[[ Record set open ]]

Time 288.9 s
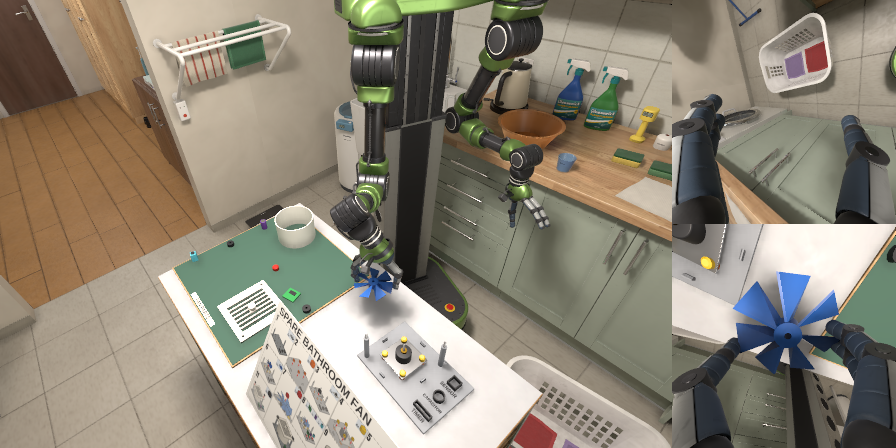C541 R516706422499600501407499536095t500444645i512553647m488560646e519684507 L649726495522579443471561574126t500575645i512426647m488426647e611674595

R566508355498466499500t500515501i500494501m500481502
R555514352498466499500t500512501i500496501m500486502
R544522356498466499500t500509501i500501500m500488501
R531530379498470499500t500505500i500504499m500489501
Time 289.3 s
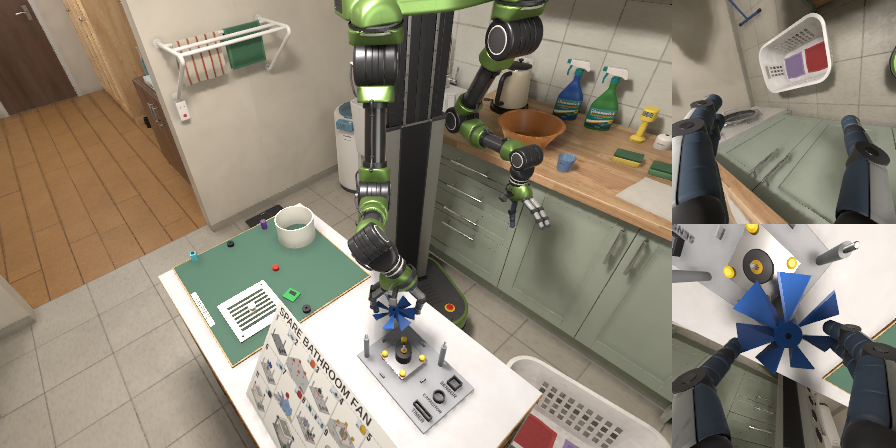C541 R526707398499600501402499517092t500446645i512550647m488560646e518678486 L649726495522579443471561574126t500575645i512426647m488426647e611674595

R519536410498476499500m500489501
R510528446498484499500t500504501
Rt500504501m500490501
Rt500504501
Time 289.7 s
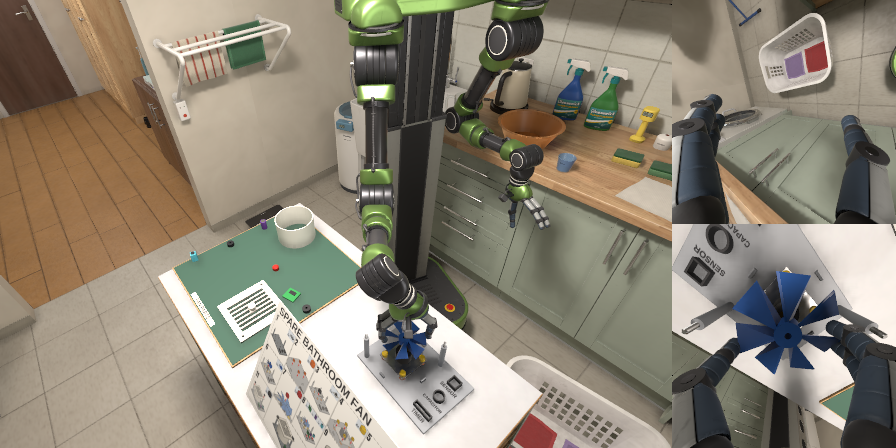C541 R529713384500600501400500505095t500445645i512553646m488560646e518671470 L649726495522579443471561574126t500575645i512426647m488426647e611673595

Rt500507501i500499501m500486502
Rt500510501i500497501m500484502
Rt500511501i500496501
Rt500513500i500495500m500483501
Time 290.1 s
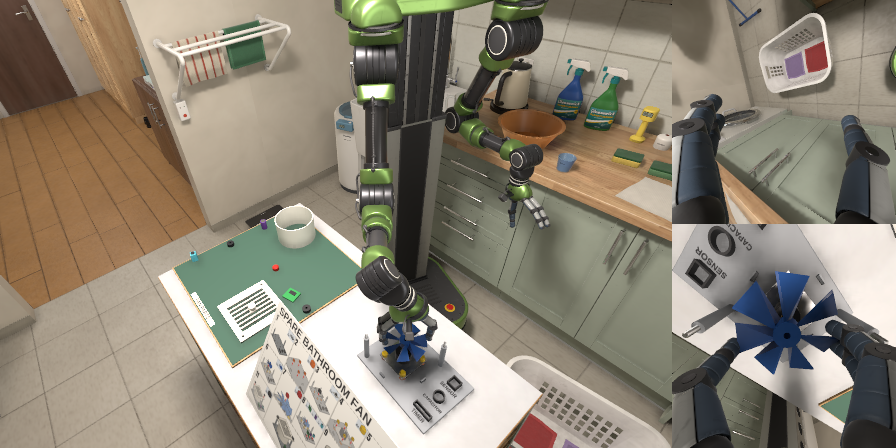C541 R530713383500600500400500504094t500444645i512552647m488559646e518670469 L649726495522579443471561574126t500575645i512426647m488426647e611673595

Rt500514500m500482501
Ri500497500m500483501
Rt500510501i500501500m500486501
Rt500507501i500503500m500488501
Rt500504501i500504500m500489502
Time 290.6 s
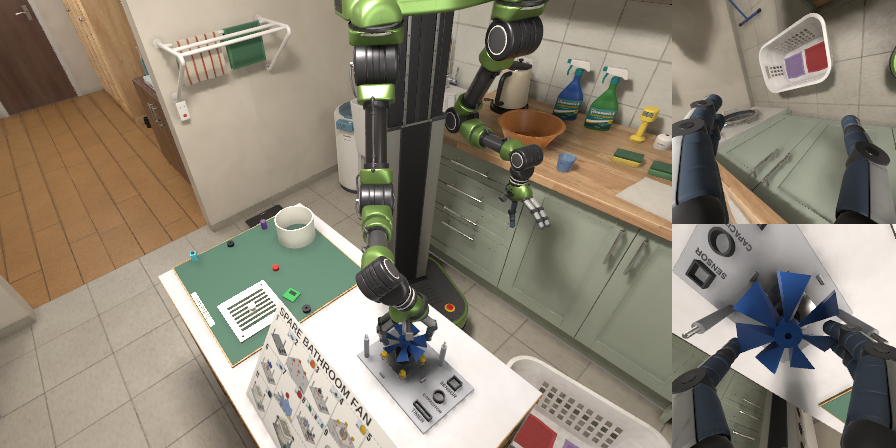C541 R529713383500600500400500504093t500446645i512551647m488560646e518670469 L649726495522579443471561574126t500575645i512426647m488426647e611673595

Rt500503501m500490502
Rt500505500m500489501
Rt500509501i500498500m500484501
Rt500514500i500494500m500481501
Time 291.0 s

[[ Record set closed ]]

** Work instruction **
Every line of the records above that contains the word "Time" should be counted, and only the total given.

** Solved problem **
6